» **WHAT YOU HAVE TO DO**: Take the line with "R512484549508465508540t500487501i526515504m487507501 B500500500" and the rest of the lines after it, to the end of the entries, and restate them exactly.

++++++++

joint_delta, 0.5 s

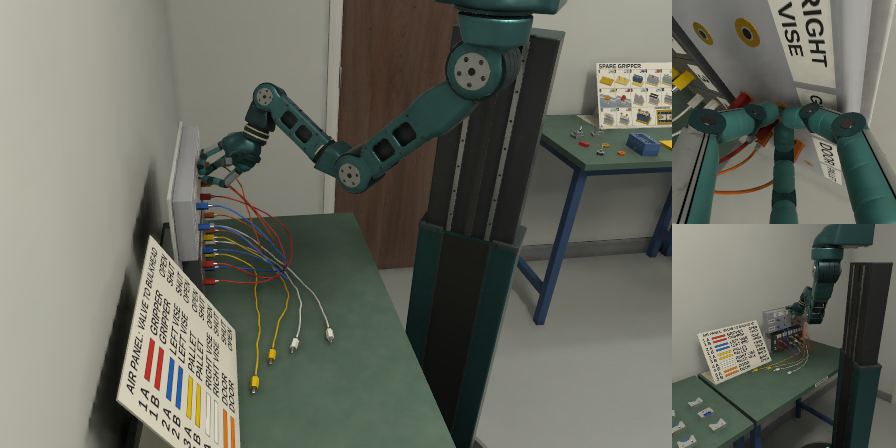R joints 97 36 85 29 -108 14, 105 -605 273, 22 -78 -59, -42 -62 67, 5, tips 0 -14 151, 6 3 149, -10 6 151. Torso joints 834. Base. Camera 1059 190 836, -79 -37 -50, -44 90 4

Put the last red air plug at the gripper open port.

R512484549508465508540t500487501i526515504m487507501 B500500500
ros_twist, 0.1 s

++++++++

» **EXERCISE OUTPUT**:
R512484549508465508540t500487501i526515504m487507501 B500500500
ros_twist, 0.1 s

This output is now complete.